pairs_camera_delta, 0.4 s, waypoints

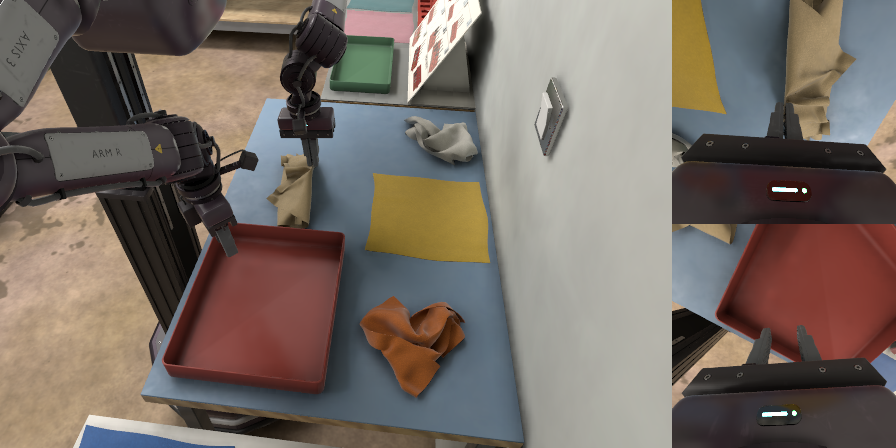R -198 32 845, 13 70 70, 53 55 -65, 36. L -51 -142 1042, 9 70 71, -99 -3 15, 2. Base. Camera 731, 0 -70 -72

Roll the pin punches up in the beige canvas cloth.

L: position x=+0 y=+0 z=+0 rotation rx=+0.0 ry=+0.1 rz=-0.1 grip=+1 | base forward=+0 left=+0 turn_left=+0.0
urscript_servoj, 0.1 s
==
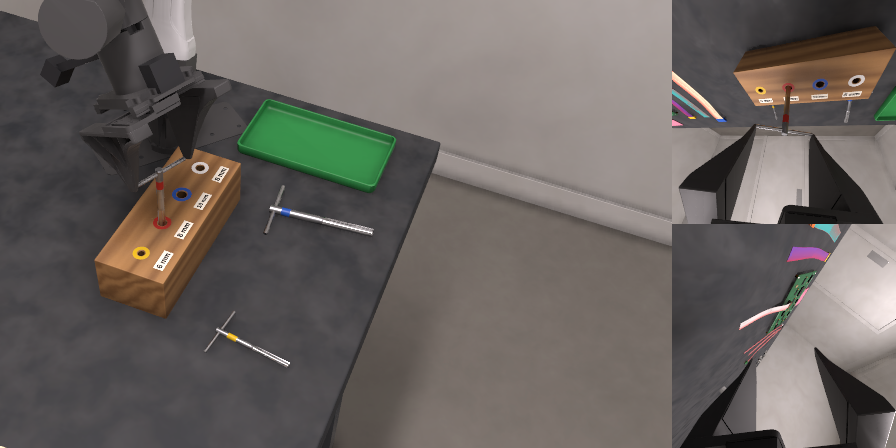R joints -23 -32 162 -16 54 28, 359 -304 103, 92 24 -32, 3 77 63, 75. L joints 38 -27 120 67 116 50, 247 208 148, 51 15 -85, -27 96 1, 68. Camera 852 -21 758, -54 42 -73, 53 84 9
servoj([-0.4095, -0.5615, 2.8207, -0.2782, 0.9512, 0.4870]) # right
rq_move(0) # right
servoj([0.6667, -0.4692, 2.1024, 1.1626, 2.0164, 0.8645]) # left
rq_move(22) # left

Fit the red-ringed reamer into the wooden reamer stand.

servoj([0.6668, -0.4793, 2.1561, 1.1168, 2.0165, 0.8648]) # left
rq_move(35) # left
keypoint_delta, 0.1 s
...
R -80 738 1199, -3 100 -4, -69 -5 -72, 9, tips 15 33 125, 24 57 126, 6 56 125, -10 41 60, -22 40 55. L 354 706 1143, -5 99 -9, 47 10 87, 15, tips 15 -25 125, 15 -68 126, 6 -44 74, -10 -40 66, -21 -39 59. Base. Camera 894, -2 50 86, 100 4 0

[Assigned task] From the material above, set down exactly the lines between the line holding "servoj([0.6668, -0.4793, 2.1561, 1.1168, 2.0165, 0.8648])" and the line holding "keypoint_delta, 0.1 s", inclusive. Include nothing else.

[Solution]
servoj([0.6668, -0.4793, 2.1561, 1.1168, 2.0165, 0.8648]) # left
rq_move(35) # left
keypoint_delta, 0.1 s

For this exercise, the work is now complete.